There is also a cultural risk. eBay's identity as "America's garage sale" — the place where anyone could sell anything to anyone — built enormous goodwill among a broad seller community. That community is now being stratified, with a tier of enthusiast-category sellers receiving platform investment and a much larger group discovering, often gradually, that they are not the future eBay is building for.
So Where Does That Leave You?
If your eBay business sits primarily outside the focus categories — and most multichannel sellers do — the strategic imperative is the same one many of you have been operating on already: never build a single-platform business on someone else's infrastructure.
Here's what the realistic options look like right now:
Amazon — The obvious alternative for commodity sellers, and the one eBay has been retreating from. For sellers in home goods, electronics, or general merchandise, Amazon FBA remains the highest-volume channel available — with all the margin pressure, competition, and policy risk that entails. If you're already multichannel, ensuring your Amazon listings are fully optimised is the highest-leverage move right now.
TikTok Shop — The fastest-growing channel for discovery-driven categories. If your products are visual, demonstrable, or trend-adjacent, TikTok Shop deserves serious attention. It's not built for every category, but for fashion, home, beauty, and lifestyle goods, it's generating real volume for sellers who commit to content.
Walmart Marketplace — Often underutilised by international sellers, Walmart Marketplace continues to grow its third-party seller program and represents a meaningful channel for US-targeted commodity goods with less competition than Amazon.
Own-channel DTC — For established sellers with a defined customer base, building a Shopify store — even if it only handles 10–15% of your volume — gives you a platform you control and audience data that belongs to you. The insurance value alone is worth the setup cost.
And it's worth noting: even within eBay, there are sellers who are thriving outside the official focus categories. They tend to be niche-oriented, deeply knowledgeable in their product area, and willing to invest in listing quality and promoted listings strategically. The platform hasn't abandoned non-focus categories entirely — it just isn't going out of its way to develop them.
The Bigger Picture for Multichannel Sellers
eBay's strategic narrative is coherent and, in investor terms, it's working. The company is delivering growth by concentrating resources, acquiring adjacent platforms, and building a brand around passion-driven commerce.
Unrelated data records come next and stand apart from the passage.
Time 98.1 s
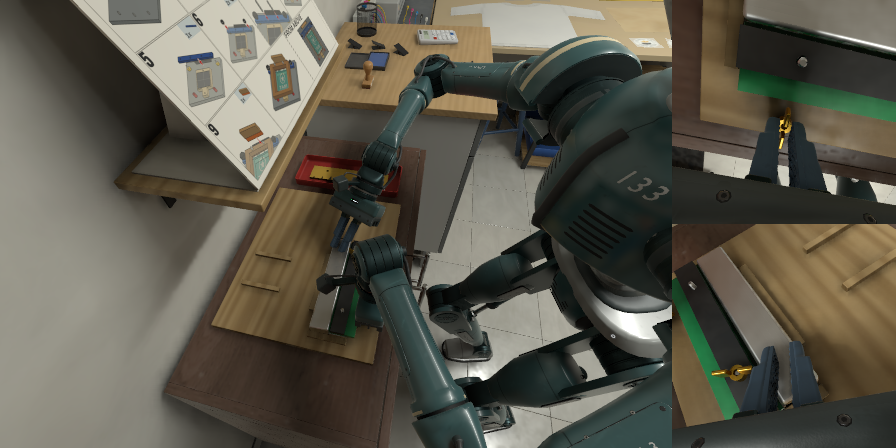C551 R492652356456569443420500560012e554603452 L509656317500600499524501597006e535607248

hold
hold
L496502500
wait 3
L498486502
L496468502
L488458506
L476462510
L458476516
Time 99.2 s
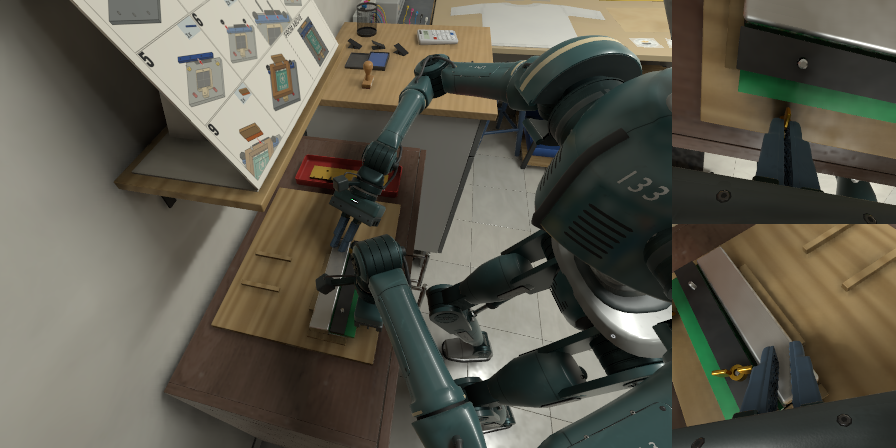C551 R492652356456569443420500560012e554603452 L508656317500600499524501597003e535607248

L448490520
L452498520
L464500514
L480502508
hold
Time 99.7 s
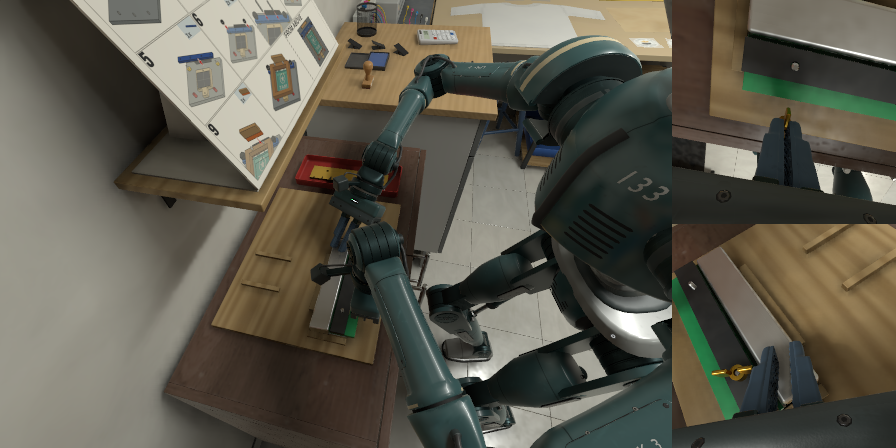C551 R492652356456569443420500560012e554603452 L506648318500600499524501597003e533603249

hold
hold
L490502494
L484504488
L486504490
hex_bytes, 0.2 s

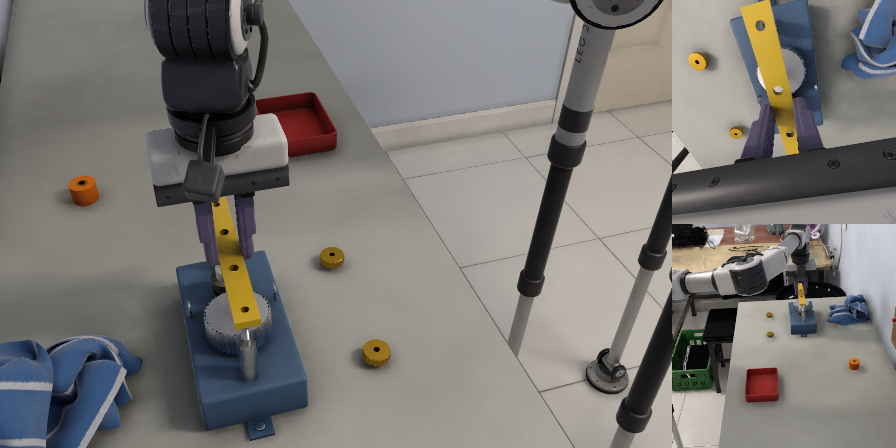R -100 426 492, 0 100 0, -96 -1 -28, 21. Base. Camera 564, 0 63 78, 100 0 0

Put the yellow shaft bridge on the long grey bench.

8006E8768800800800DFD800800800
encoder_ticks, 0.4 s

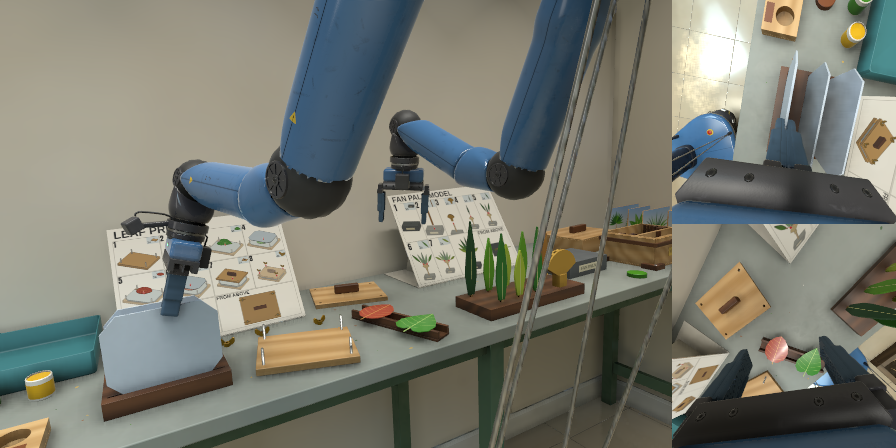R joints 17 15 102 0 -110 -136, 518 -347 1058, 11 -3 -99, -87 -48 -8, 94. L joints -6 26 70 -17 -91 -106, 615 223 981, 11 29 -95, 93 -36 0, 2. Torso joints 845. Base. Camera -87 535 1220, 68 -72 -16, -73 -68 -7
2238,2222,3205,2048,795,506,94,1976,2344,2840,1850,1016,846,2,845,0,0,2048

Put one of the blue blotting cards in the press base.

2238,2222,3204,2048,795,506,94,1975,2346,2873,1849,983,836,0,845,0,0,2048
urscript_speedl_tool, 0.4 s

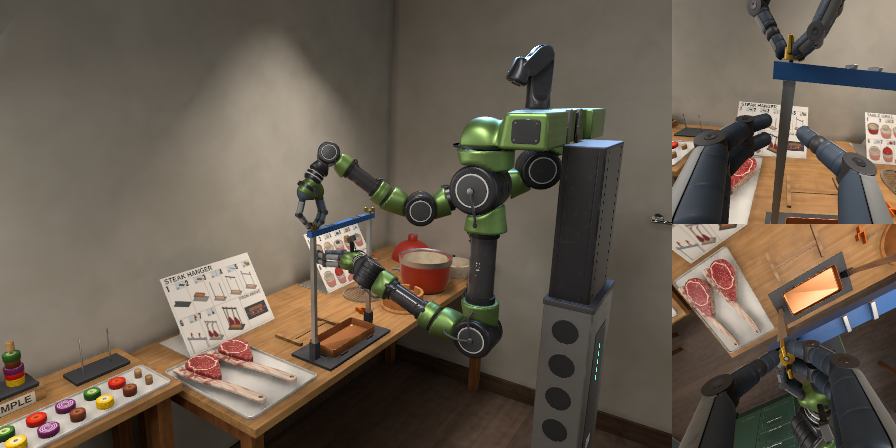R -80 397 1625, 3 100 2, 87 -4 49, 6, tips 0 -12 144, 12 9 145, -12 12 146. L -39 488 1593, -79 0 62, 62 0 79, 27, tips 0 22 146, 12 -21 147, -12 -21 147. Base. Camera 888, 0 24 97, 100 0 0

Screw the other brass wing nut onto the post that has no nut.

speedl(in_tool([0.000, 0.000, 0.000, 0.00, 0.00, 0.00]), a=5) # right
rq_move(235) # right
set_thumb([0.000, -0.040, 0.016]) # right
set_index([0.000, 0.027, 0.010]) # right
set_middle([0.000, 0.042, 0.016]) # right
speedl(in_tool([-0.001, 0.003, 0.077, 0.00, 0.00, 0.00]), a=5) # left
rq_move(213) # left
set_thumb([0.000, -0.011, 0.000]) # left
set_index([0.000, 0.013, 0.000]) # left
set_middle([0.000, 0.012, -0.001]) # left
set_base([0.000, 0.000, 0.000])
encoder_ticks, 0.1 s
If you sell Pokémon cards, vintage watches, luxury handbags, or car parts, eBay has never been more invested in your success.
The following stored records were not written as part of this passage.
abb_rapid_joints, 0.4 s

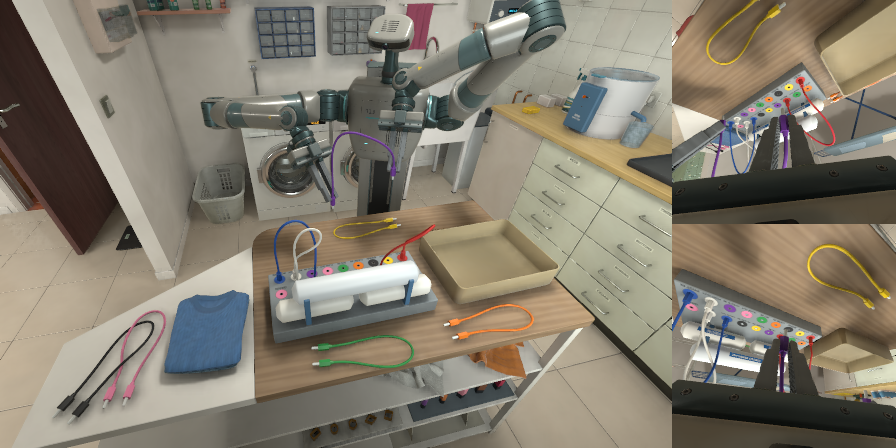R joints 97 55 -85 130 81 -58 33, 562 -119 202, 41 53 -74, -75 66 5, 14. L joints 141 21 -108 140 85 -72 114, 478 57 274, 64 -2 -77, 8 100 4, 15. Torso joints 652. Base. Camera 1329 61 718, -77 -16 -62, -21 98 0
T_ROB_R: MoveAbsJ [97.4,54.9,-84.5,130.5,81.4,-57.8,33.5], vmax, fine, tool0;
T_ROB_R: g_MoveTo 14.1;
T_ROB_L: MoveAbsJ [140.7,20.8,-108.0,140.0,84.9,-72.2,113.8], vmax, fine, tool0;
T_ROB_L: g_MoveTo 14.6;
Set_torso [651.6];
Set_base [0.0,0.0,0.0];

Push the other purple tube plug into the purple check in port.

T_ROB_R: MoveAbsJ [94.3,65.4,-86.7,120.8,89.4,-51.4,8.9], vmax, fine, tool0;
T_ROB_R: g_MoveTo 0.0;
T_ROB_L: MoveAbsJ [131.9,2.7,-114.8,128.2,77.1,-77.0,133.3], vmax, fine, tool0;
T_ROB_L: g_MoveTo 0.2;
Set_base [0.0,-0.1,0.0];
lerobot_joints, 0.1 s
If you don't sell those things, the platform is still a valuable channel — but it is increasingly one that you should treat as a distribution point rather than a growth partner. eBay will take your listings, process your transactions, and collect its fees. The algorithmic love, the product innovation, the marketing dollars — those are going elsewhere.
The sellers who will navigate this well are the ones who saw this shift coming — or who see it now — and made platform diversification a strategic priority before they needed it. The Depop acquisition is the latest, clearest signal of where eBay is heading. The question is whether that direction includes your business.
For most multichannel sellers, the honest answer is: probably not at the centre of it. And that's information worth acting on.